On whether he’d win in hypothetical contests between the top Democrats vying to run against him, the numbers are clear: Trump is behind, in big ways, to all of them.

Trump is 17 points behind former Vice President Joe Biden and Vermont independent Sen. Bernie Sanders. He trails Sen. Elizabeth Warren by 15 points. Both Sen. Kamala Harris and Mayor Pete Buttigieg lead Trump by 11 points. All four Democrats receive a majority of support in their respective matchups with Trump.

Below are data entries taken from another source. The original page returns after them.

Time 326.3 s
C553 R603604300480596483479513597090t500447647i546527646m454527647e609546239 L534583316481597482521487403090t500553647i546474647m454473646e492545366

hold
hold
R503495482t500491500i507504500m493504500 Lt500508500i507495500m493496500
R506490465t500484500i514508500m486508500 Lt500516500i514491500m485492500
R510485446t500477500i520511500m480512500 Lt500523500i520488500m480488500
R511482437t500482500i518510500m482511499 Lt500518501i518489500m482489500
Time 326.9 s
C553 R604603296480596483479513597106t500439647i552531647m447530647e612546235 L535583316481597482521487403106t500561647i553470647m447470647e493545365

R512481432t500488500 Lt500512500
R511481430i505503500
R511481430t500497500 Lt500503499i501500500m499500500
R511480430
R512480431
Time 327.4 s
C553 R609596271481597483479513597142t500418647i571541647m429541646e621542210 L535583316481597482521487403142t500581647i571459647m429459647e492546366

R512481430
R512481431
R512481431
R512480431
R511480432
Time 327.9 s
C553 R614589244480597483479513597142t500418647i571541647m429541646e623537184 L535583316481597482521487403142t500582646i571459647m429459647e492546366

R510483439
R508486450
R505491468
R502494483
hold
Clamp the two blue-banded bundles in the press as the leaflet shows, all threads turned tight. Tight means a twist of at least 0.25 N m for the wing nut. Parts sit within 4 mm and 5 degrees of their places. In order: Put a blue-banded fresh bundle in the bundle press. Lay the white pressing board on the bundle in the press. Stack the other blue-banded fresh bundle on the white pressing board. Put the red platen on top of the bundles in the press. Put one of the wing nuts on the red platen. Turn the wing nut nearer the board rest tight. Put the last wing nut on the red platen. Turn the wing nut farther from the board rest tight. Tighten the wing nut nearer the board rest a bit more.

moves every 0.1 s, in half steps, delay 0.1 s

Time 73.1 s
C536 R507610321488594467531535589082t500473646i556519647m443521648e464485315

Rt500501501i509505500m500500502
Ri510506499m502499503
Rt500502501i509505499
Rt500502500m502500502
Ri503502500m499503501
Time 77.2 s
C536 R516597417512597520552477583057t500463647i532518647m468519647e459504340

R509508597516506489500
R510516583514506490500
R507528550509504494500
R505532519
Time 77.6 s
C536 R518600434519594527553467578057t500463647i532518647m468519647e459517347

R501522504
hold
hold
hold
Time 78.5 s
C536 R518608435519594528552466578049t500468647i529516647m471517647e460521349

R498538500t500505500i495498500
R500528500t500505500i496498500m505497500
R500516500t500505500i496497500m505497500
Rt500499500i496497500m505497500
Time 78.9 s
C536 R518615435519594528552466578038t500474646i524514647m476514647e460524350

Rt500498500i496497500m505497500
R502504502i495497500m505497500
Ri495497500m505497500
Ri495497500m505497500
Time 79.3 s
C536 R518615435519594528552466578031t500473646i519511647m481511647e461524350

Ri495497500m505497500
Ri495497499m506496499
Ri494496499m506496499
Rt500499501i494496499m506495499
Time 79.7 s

Among independents, Biden leads Trump by 17 points as well. This point is especially telling, because Trump won independents in 2016 against Democratic rival Hillary Clinton.

Even among Republicans, it seems that Trump’s support might be tepid. The president frequently tweets out that he has close to 95 percent approval ratings among Republicans, Newsweek has pointed out, but in this more recent poll 3-in-10 Republican voters want to see someone else nominated to run for president in 2020 altogether.

If confronted about these poll numbers, Trump will likely stick to his regular mantra of calling them “fake.” But privately, it’s probably something that’s concerning his campaign — especially the numbers regarding independent voters and less enthusiastic GOP voters. Trump will need both of those individuals in his column to turn out if he wants to win another election, as they’re key to his Electoral College chances.